Unitec is the first institution in New Zealand to offer a degree specifically for this purpose. And it is likely that, in time, it will become accepted within the trades that tradespeople must supplement their apprenticeship training and workplace experience with some form of higher education, in order to realise their full potential.

These are just two examples of non-traditional higher education that school-leavers and their parents could be encouraged to consider.

People entering the industries that will continue to be the mainstay of our economy for the foreseeable future, such as agriculture and horticulture, can also enhance their potential contribution to, and rewards from, their fields without compromising the work-ready skills employers demand.

The kinds of degree programmes offered at institutions such as Massey, AUT and Unitec are ideally suited to the purpose. To those areas you could add New Zealand's emerging creative industries, such as design, and film and television.
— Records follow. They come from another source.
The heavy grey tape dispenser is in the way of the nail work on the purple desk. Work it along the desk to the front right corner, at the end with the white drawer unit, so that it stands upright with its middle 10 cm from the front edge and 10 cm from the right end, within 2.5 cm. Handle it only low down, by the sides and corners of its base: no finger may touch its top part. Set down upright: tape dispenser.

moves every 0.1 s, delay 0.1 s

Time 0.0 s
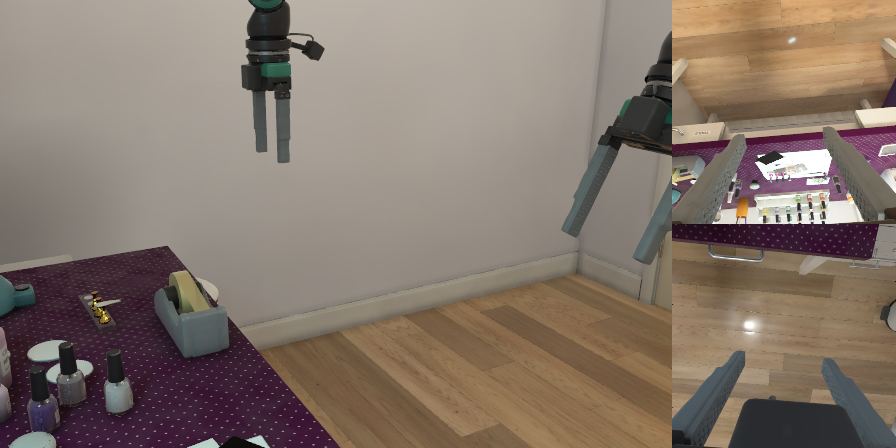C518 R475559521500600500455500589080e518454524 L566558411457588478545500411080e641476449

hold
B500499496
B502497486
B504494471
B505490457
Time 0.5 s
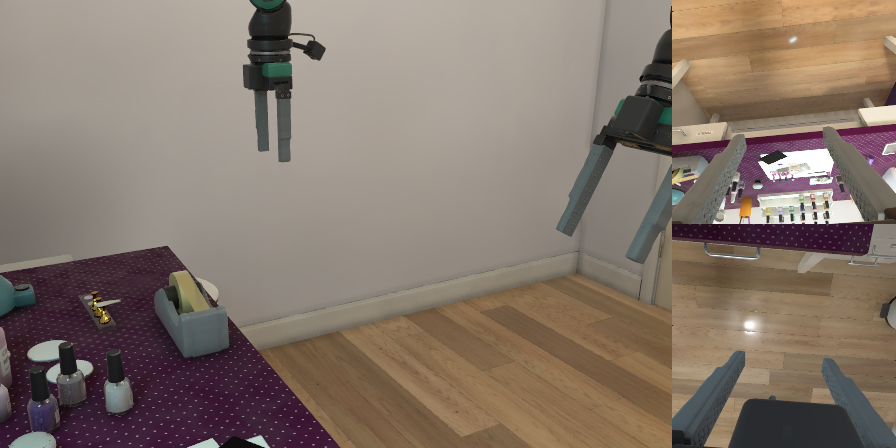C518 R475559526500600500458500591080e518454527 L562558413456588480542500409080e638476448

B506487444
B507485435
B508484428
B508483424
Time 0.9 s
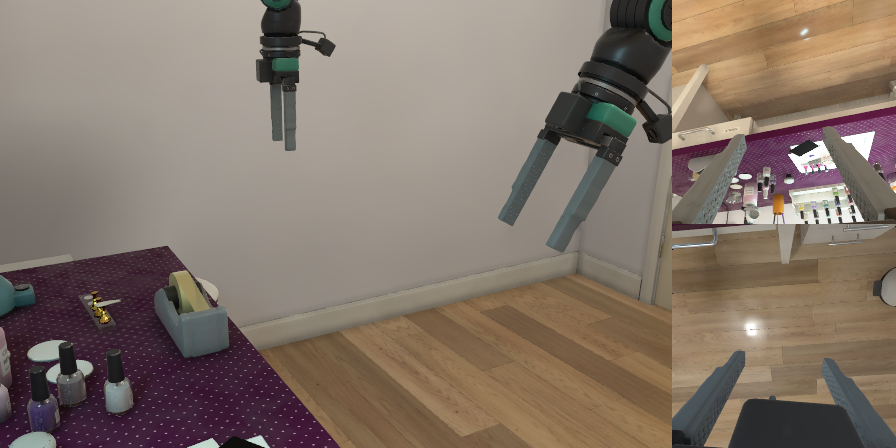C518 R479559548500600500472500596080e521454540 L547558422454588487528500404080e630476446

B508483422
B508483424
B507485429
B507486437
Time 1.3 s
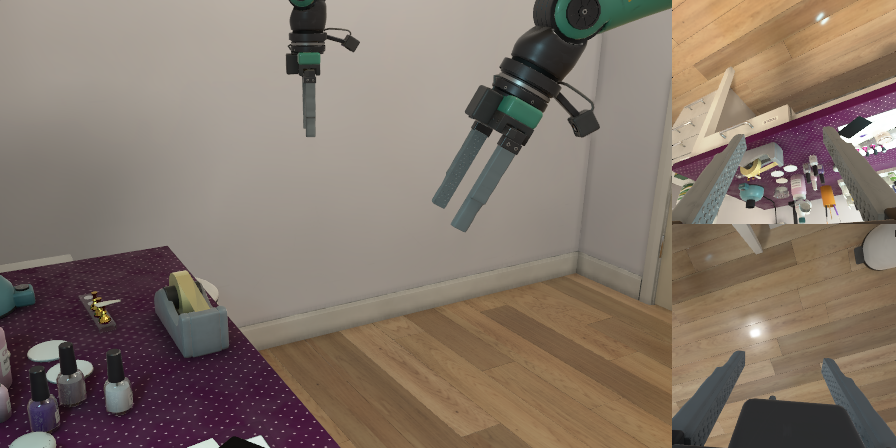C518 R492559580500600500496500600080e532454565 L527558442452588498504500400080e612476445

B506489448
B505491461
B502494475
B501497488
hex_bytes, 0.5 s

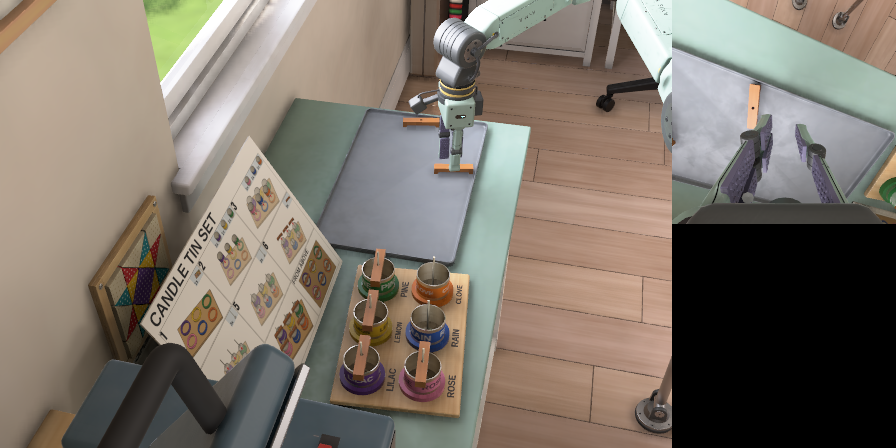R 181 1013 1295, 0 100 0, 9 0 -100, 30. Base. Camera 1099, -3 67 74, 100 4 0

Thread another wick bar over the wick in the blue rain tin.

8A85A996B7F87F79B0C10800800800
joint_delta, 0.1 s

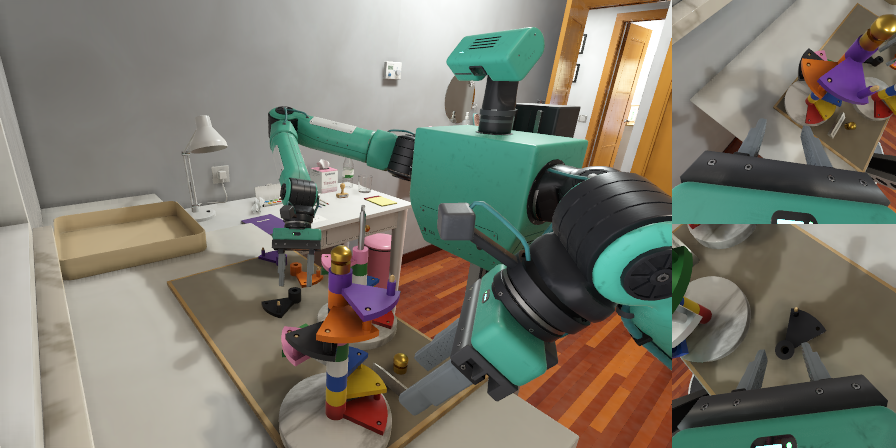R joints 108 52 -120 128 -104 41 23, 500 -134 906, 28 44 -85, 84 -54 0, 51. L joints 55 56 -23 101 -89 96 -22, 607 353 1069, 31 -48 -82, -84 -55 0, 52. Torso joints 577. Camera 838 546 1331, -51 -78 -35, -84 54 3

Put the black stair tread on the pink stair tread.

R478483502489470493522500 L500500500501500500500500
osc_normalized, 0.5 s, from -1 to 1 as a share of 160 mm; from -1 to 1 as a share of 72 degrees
While much of the recent debate has been focused on school-leavers, it is important to acknowledge that there is a growing demand from employers and employees for further education aimed at those already well-embarked on their careers.

AUT and Unitec both adopt the work-ready ethic in their degree programmes, with an emphasis on students gaining experience while they study. More than half the students at each institution are combining work with study, and most of these are working in a field related to their study.

In the tertiary landscape of the future, the education sector will continue to be driven by industry and professional needs, and continuing education will be one of the dominant themes.

* Dr John Webster is Unitec president and CEO.